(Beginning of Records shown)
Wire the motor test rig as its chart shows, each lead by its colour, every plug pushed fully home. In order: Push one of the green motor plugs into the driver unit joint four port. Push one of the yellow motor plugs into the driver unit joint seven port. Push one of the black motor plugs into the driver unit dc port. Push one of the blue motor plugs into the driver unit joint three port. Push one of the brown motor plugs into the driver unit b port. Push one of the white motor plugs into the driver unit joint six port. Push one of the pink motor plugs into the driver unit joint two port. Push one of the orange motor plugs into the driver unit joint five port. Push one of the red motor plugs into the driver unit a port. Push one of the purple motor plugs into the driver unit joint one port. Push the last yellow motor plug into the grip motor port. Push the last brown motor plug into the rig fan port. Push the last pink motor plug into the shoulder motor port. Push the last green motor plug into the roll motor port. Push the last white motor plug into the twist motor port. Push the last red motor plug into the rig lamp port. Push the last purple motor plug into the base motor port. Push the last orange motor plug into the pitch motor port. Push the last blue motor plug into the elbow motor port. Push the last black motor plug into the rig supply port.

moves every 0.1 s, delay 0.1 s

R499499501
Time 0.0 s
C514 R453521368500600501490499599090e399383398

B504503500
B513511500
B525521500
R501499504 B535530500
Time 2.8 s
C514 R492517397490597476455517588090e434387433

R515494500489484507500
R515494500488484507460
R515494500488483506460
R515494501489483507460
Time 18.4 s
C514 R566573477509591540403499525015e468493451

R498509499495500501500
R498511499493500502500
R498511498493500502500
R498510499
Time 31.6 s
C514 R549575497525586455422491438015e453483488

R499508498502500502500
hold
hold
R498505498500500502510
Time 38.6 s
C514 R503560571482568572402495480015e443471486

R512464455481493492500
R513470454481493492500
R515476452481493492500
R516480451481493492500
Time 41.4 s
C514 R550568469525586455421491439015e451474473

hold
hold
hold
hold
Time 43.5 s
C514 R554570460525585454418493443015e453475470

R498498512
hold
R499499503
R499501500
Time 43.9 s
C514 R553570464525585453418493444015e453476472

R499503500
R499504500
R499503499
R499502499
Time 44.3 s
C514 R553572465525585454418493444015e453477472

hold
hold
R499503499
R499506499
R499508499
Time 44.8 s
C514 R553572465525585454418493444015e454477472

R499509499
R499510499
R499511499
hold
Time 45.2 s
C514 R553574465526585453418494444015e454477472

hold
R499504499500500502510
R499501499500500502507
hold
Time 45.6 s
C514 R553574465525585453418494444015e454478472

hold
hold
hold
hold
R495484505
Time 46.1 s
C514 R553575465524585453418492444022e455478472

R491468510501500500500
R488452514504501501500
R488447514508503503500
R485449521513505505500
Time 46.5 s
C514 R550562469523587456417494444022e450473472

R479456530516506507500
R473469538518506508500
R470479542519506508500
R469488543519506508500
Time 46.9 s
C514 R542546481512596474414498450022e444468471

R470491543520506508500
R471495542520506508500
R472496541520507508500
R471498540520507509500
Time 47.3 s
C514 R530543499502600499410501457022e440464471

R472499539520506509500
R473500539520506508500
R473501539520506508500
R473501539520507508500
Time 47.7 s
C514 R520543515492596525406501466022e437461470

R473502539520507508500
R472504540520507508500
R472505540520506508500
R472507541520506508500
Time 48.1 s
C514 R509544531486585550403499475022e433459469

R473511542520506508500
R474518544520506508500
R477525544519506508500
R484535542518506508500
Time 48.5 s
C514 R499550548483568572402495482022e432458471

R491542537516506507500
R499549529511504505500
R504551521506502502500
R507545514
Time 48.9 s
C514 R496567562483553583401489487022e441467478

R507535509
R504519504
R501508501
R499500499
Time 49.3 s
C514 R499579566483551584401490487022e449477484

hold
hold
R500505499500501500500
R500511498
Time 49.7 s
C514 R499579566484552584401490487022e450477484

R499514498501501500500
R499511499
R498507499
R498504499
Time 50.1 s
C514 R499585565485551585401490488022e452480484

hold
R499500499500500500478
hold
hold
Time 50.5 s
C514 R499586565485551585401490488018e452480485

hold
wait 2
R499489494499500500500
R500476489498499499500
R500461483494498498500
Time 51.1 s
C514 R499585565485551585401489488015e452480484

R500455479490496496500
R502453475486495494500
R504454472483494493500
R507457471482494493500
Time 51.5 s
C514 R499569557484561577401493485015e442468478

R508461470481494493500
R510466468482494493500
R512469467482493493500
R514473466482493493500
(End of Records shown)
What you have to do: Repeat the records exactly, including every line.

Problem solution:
Wire the motor test rig as its chart shows, each lead by its colour, every plug pushed fully home. In order: Push one of the green motor plugs into the driver unit joint four port. Push one of the yellow motor plugs into the driver unit joint seven port. Push one of the black motor plugs into the driver unit dc port. Push one of the blue motor plugs into the driver unit joint three port. Push one of the brown motor plugs into the driver unit b port. Push one of the white motor plugs into the driver unit joint six port. Push one of the pink motor plugs into the driver unit joint two port. Push one of the orange motor plugs into the driver unit joint five port. Push one of the red motor plugs into the driver unit a port. Push one of the purple motor plugs into the driver unit joint one port. Push the last yellow motor plug into the grip motor port. Push the last brown motor plug into the rig fan port. Push the last pink motor plug into the shoulder motor port. Push the last green motor plug into the roll motor port. Push the last white motor plug into the twist motor port. Push the last red motor plug into the rig lamp port. Push the last purple motor plug into the base motor port. Push the last orange motor plug into the pitch motor port. Push the last blue motor plug into the elbow motor port. Push the last black motor plug into the rig supply port.

moves every 0.1 s, delay 0.1 s

R499499501
Time 0.0 s
C514 R453521368500600501490499599090e399383398

B504503500
B513511500
B525521500
R501499504 B535530500
Time 2.8 s
C514 R492517397490597476455517588090e434387433

R515494500489484507500
R515494500488484507460
R515494500488483506460
R515494501489483507460
Time 18.4 s
C514 R566573477509591540403499525015e468493451

R498509499495500501500
R498511499493500502500
R498511498493500502500
R498510499
Time 31.6 s
C514 R549575497525586455422491438015e453483488

R499508498502500502500
hold
hold
R498505498500500502510
Time 38.6 s
C514 R503560571482568572402495480015e443471486

R512464455481493492500
R513470454481493492500
R515476452481493492500
R516480451481493492500
Time 41.4 s
C514 R550568469525586455421491439015e451474473

hold
hold
hold
hold
Time 43.5 s
C514 R554570460525585454418493443015e453475470

R498498512
hold
R499499503
R499501500
Time 43.9 s
C514 R553570464525585453418493444015e453476472

R499503500
R499504500
R499503499
R499502499
Time 44.3 s
C514 R553572465525585454418493444015e453477472

hold
hold
R499503499
R499506499
R499508499
Time 44.8 s
C514 R553572465525585454418493444015e454477472

R499509499
R499510499
R499511499
hold
Time 45.2 s
C514 R553574465526585453418494444015e454477472

hold
R499504499500500502510
R499501499500500502507
hold
Time 45.6 s
C514 R553574465525585453418494444015e454478472

hold
hold
hold
hold
R495484505
Time 46.1 s
C514 R553575465524585453418492444022e455478472

R491468510501500500500
R488452514504501501500
R488447514508503503500
R485449521513505505500
Time 46.5 s
C514 R550562469523587456417494444022e450473472

R479456530516506507500
R473469538518506508500
R470479542519506508500
R469488543519506508500
Time 46.9 s
C514 R542546481512596474414498450022e444468471

R470491543520506508500
R471495542520506508500
R472496541520507508500
R471498540520507509500
Time 47.3 s
C514 R530543499502600499410501457022e440464471

R472499539520506509500
R473500539520506508500
R473501539520506508500
R473501539520507508500
Time 47.7 s
C514 R520543515492596525406501466022e437461470

R473502539520507508500
R472504540520507508500
R472505540520506508500
R472507541520506508500
Time 48.1 s
C514 R509544531486585550403499475022e433459469

R473511542520506508500
R474518544520506508500
R477525544519506508500
R484535542518506508500
Time 48.5 s
C514 R499550548483568572402495482022e432458471

R491542537516506507500
R499549529511504505500
R504551521506502502500
R507545514
Time 48.9 s
C514 R496567562483553583401489487022e441467478

R507535509
R504519504
R501508501
R499500499
Time 49.3 s
C514 R499579566483551584401490487022e449477484

hold
hold
R500505499500501500500
R500511498
Time 49.7 s
C514 R499579566484552584401490487022e450477484

R499514498501501500500
R499511499
R498507499
R498504499
Time 50.1 s
C514 R499585565485551585401490488022e452480484

hold
R499500499500500500478
hold
hold
Time 50.5 s
C514 R499586565485551585401490488018e452480485

hold
wait 2
R499489494499500500500
R500476489498499499500
R500461483494498498500
Time 51.1 s
C514 R499585565485551585401489488015e452480484

R500455479490496496500
R502453475486495494500
R504454472483494493500
R507457471482494493500
Time 51.5 s
C514 R499569557484561577401493485015e442468478

R508461470481494493500
R510466468482494493500
R512469467482493493500
R514473466482493493500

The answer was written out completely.